Risks and counterarguments
- Execution risk on the DustPhotonics deal. Integration may take longer than expected or the company may miss the $500 million optical revenue ramp. That would quickly re-open valuation concerns.
- Customer concentration and procurement cycles. Hyperscaler capex is lumpy; a pause or reallocation of spending could hit Credo's growth profile and multiples.
- Competition from larger optics or switch vendors. Players with deeper pockets (or incumbent supplier relationships) could win share, especially in optical interconnects where supply-chain scale matters.
- Valuation sensitivity. At ~100x PE and 30x+ P/S, small misses in revenue or margin can lead to outsized share-price moves downward.
- Market volatility and liquidity events. With a float of ~165.7 million and average volumes variable (2-week average ~5.3M; 30-day average ~7.2M), large moves can happen fast; short-volume activity shows active trading interest that can exacerbate swings.
Counterargument: One valid counter is that the market is already factoring in generous optics outcomes, and Credo could be pricing in perfect integration and execution. If you believe hyperscalers will favor incumbents or that optical economics will compress gross margins, the current multiple is too rich and a safer play is to wait for quarter-to-quarter evidence of the DustPhotonics revenue ramp before stepping in. That is a reasonable position; this trade favors investors who want an early entry with a disciplined stop rather than waiting for full validation.
What would change my mind
- I would downgrade the trade if management delays the close of DustPhotonics beyond guidance or withdraws the $500 million optical revenue projection.
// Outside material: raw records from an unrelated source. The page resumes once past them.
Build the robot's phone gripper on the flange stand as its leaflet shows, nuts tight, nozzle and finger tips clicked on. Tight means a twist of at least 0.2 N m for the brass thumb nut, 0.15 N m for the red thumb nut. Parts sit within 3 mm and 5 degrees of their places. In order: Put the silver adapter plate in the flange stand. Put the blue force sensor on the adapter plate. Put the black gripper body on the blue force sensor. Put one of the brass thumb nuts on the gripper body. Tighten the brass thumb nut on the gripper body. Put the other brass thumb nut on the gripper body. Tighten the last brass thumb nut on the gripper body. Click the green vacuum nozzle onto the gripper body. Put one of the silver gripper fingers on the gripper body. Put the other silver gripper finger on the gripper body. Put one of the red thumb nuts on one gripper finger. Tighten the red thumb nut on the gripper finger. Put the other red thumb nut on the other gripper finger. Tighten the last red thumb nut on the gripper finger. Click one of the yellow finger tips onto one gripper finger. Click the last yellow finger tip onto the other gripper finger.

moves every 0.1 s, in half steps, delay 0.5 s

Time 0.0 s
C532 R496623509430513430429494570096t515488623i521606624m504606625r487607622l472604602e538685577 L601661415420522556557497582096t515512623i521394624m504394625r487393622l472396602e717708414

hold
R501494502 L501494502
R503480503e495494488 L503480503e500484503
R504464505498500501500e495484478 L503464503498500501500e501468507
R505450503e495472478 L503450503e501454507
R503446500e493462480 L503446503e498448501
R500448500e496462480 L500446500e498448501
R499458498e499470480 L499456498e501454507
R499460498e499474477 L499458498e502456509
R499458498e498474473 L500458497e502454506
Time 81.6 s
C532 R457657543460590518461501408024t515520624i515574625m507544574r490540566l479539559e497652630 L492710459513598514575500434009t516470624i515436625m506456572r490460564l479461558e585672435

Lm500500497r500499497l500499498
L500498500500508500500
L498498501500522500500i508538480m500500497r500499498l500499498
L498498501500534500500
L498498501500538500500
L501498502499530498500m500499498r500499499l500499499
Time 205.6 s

- I would re-evaluate if quarterly results show structural margin erosion or materially lower free-cash-flow conversion than the current ~$283.7 million level suggests.
- If customer concentration becomes visible in reported bookings (e.g., a single customer accounting for a far larger share of revenue than previously disclosed), I would reduce conviction until diversification improves.
Conclusion
Credo sits at an uncomfortable intersection: extremely high multiples and an obvious binary risk that could send the stock both ways. The constructive path I outline values the company as a scalable electrical-plus-optical connectivity platform delivering several hundred million of optical revenue and solid free-cash-flow - not as a niche parts supplier. That outcome is neither guaranteed nor improbable given management's guidance, balance-sheet strength, and the secular tailwinds in hyperscaler AI infrastructure.
If you agree with the probability-weighted scenario that DustPhotonics materially contributes to revenue in fiscal 2027, this is a trade to take at $188.61 with a $169 stop and a $285 target over roughly 3-6 months. Otherwise, waiting for revenue evidence is the prudent alternative.